A Dynamic Programming Algorithm for Haplotype Block Partitioning and Its Application in Association Studies

Kui Zhang, Ph.D.
Department of Mathematics
University of Southern California

Friday, February 7, 2003
3:30 PM
Moos 2-620
Minneapolis Campus

Abstract:

Recent studies showed a haplotype block structure for the human genome such that it can be divided into discrete blocks of limited haplotype diversity. A small fraction of SNPs (tag SNPs) can be used to distinguish a large fraction of the haplotypes in each block. These tag SNPs can be extremely useful for association studies in that it may not be necessary to genotype all the SNPs. We develop a dynamic programming algorithm to partition the haplotypes into blocks. The algorithm is guaranteed to find the haplotype blocks with the minimum number of tag SNPs required to account for most of the common haplotypes in each block.

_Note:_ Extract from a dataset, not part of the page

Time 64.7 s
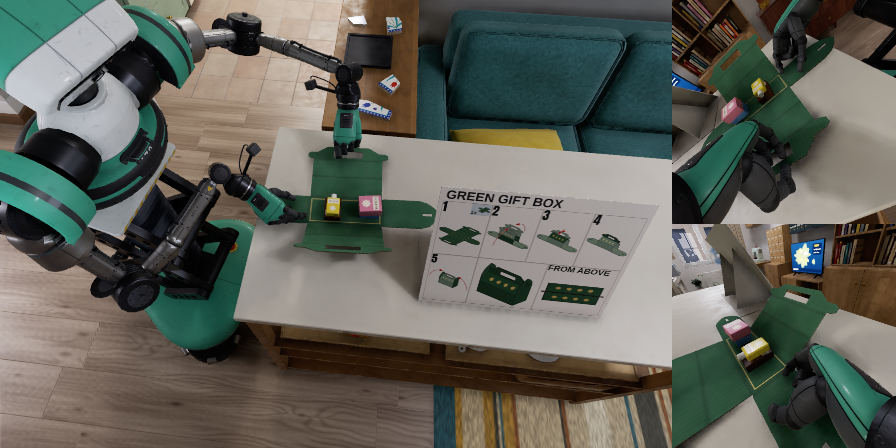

We apply this algorithm to the chromosome 21 data of Patil et al. [Science 294, 1719-1723]. Using the same criteria as in Patil et al., we identify a total of 3,582 tag SNPs and 2,575 blocks that are 21.5% and 37.7% smaller, respectively, than those identified using a greedy algorithm of Patil et al. When the tag SNPs instead of all the SNPs are used to reduce the genotyping effort in association studies, an important question is how much power is lost. We develop the following simulation strategy to quantitatively assess the power loss. First, case-parental or case-control samples are generated based on a disease model. Second, a small fraction of samples are selected to determine the haplotype blocks and the tag SNPs by our dynamic programming algorithm. Third, the statistical power of tests is evaluated based on three kinds of data: (1) all of the SNPs and the corresponding haplotypes; (2) the tag SNPs and the corresponding haplotypes; (3) the same number of randomly chosen SNPs as the number of tag SNPs and the corresponding haplotypes. We study the power of different association tests with a variety of disease models and block partitioning criteria. Our study indicates that the genotyping efforts can be significantly reduced by the tag SNPs without much loss of power. Depending on the specific block partitioning algorithm and the disease model, on average, when the identified tag SNPs are only 25% of all the SNPs, the power is reduced by only 9%.